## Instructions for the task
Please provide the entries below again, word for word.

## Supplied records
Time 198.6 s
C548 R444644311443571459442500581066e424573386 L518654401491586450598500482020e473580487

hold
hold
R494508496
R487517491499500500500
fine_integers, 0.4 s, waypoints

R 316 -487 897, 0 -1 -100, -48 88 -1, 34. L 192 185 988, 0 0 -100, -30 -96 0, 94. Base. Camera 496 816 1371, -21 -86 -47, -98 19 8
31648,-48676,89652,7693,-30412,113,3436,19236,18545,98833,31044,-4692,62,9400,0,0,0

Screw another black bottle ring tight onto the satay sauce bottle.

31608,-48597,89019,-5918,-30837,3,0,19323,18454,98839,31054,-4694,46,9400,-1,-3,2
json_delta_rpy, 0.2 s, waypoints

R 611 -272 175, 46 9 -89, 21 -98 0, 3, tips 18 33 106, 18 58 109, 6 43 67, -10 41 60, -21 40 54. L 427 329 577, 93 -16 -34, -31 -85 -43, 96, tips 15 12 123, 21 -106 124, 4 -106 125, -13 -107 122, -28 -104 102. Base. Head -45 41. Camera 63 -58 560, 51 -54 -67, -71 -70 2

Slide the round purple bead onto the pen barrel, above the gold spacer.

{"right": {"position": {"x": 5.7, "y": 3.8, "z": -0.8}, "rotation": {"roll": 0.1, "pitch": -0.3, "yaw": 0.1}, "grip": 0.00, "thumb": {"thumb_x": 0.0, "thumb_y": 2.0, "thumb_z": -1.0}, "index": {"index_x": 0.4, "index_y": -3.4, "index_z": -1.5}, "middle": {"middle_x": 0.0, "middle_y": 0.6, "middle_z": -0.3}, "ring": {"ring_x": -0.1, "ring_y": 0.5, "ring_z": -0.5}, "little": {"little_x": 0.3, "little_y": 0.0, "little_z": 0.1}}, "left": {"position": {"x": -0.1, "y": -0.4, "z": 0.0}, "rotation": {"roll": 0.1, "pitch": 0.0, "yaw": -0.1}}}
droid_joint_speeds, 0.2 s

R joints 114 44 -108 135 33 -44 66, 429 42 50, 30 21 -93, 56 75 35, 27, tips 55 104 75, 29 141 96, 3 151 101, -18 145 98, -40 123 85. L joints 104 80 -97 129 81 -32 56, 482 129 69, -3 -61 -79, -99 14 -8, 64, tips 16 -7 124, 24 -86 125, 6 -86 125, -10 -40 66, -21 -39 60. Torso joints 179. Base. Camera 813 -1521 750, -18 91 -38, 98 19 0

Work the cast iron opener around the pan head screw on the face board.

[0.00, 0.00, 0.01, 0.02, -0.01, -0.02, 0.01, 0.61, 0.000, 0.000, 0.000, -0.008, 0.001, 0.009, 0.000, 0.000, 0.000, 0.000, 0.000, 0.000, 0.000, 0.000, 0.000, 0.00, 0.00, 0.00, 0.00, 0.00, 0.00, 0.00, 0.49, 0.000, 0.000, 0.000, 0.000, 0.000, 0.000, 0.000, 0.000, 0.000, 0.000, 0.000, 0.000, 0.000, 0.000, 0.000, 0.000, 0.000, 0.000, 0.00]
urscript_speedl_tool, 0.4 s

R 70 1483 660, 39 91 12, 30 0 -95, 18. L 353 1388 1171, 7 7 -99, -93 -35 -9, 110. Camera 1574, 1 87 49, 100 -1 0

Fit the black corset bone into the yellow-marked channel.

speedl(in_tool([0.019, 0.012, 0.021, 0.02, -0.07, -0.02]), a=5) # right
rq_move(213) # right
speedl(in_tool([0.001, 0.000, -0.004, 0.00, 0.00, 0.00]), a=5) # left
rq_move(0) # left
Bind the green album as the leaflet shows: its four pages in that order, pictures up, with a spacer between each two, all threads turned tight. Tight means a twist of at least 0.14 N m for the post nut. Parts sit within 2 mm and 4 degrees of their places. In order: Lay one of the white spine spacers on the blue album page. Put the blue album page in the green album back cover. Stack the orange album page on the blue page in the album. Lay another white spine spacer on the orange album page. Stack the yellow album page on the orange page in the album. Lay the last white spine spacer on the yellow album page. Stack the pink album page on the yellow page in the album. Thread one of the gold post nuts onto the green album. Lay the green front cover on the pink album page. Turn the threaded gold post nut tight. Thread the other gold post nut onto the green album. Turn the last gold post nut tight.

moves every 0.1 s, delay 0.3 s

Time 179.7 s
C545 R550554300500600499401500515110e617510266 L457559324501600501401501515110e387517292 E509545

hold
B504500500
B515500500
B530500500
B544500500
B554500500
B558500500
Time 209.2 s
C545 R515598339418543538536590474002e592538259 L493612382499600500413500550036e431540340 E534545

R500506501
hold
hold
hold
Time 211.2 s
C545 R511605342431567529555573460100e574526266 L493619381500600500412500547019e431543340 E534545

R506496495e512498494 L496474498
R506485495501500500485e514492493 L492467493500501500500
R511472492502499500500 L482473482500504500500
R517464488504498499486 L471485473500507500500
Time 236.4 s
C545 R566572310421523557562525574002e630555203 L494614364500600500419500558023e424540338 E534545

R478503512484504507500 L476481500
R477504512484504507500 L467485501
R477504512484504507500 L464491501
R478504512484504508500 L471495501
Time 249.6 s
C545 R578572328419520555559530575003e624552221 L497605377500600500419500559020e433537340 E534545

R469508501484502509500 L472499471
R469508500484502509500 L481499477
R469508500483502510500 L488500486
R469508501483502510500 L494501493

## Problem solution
Time 198.6 s
C548 R444644311443571459442500581066e424573386 L518654401491586450598500482020e473580487

hold
hold
R494508496
R487517491499500500500
fine_integers, 0.4 s, waypoints

R 316 -487 897, 0 -1 -100, -48 88 -1, 34. L 192 185 988, 0 0 -100, -30 -96 0, 94. Base. Camera 496 816 1371, -21 -86 -47, -98 19 8
31648,-48676,89652,7693,-30412,113,3436,19236,18545,98833,31044,-4692,62,9400,0,0,0

Screw another black bottle ring tight onto the satay sauce bottle.

31608,-48597,89019,-5918,-30837,3,0,19323,18454,98839,31054,-4694,46,9400,-1,-3,2
json_delta_rpy, 0.2 s, waypoints

R 611 -272 175, 46 9 -89, 21 -98 0, 3, tips 18 33 106, 18 58 109, 6 43 67, -10 41 60, -21 40 54. L 427 329 577, 93 -16 -34, -31 -85 -43, 96, tips 15 12 123, 21 -106 124, 4 -106 125, -13 -107 122, -28 -104 102. Base. Head -45 41. Camera 63 -58 560, 51 -54 -67, -71 -70 2

Slide the round purple bead onto the pen barrel, above the gold spacer.

{"right": {"position": {"x": 5.7, "y": 3.8, "z": -0.8}, "rotation": {"roll": 0.1, "pitch": -0.3, "yaw": 0.1}, "grip": 0.00, "thumb": {"thumb_x": 0.0, "thumb_y": 2.0, "thumb_z": -1.0}, "index": {"index_x": 0.4, "index_y": -3.4, "index_z": -1.5}, "middle": {"middle_x": 0.0, "middle_y": 0.6, "middle_z": -0.3}, "ring": {"ring_x": -0.1, "ring_y": 0.5, "ring_z": -0.5}, "little": {"little_x": 0.3, "little_y": 0.0, "little_z": 0.1}}, "left": {"position": {"x": -0.1, "y": -0.4, "z": 0.0}, "rotation": {"roll": 0.1, "pitch": 0.0, "yaw": -0.1}}}
droid_joint_speeds, 0.2 s

R joints 114 44 -108 135 33 -44 66, 429 42 50, 30 21 -93, 56 75 35, 27, tips 55 104 75, 29 141 96, 3 151 101, -18 145 98, -40 123 85. L joints 104 80 -97 129 81 -32 56, 482 129 69, -3 -61 -79, -99 14 -8, 64, tips 16 -7 124, 24 -86 125, 6 -86 125, -10 -40 66, -21 -39 60. Torso joints 179. Base. Camera 813 -1521 750, -18 91 -38, 98 19 0

Work the cast iron opener around the pan head screw on the face board.

[0.00, 0.00, 0.01, 0.02, -0.01, -0.02, 0.01, 0.61, 0.000, 0.000, 0.000, -0.008, 0.001, 0.009, 0.000, 0.000, 0.000, 0.000, 0.000, 0.000, 0.000, 0.000, 0.000, 0.00, 0.00, 0.00, 0.00, 0.00, 0.00, 0.00, 0.49, 0.000, 0.000, 0.000, 0.000, 0.000, 0.000, 0.000, 0.000, 0.000, 0.000, 0.000, 0.000, 0.000, 0.000, 0.000, 0.000, 0.000, 0.000, 0.00]
urscript_speedl_tool, 0.4 s

R 70 1483 660, 39 91 12, 30 0 -95, 18. L 353 1388 1171, 7 7 -99, -93 -35 -9, 110. Camera 1574, 1 87 49, 100 -1 0

Fit the black corset bone into the yellow-marked channel.

speedl(in_tool([0.019, 0.012, 0.021, 0.02, -0.07, -0.02]), a=5) # right
rq_move(213) # right
speedl(in_tool([0.001, 0.000, -0.004, 0.00, 0.00, 0.00]), a=5) # left
rq_move(0) # left
Bind the green album as the leaflet shows: its four pages in that order, pictures up, with a spacer between each two, all threads turned tight. Tight means a twist of at least 0.14 N m for the post nut. Parts sit within 2 mm and 4 degrees of their places. In order: Lay one of the white spine spacers on the blue album page. Put the blue album page in the green album back cover. Stack the orange album page on the blue page in the album. Lay another white spine spacer on the orange album page. Stack the yellow album page on the orange page in the album. Lay the last white spine spacer on the yellow album page. Stack the pink album page on the yellow page in the album. Thread one of the gold post nuts onto the green album. Lay the green front cover on the pink album page. Turn the threaded gold post nut tight. Thread the other gold post nut onto the green album. Turn the last gold post nut tight.

moves every 0.1 s, delay 0.3 s

Time 179.7 s
C545 R550554300500600499401500515110e617510266 L457559324501600501401501515110e387517292 E509545

hold
B504500500
B515500500
B530500500
B544500500
B554500500
B558500500
Time 209.2 s
C545 R515598339418543538536590474002e592538259 L493612382499600500413500550036e431540340 E534545

R500506501
hold
hold
hold
Time 211.2 s
C545 R511605342431567529555573460100e574526266 L493619381500600500412500547019e431543340 E534545

R506496495e512498494 L496474498
R506485495501500500485e514492493 L492467493500501500500
R511472492502499500500 L482473482500504500500
R517464488504498499486 L471485473500507500500
Time 236.4 s
C545 R566572310421523557562525574002e630555203 L494614364500600500419500558023e424540338 E534545

R478503512484504507500 L476481500
R477504512484504507500 L467485501
R477504512484504507500 L464491501
R478504512484504508500 L471495501
Time 249.6 s
C545 R578572328419520555559530575003e624552221 L497605377500600500419500559020e433537340 E534545

R469508501484502509500 L472499471
R469508500484502509500 L481499477
R469508500483502510500 L488500486
R469508501483502510500 L494501493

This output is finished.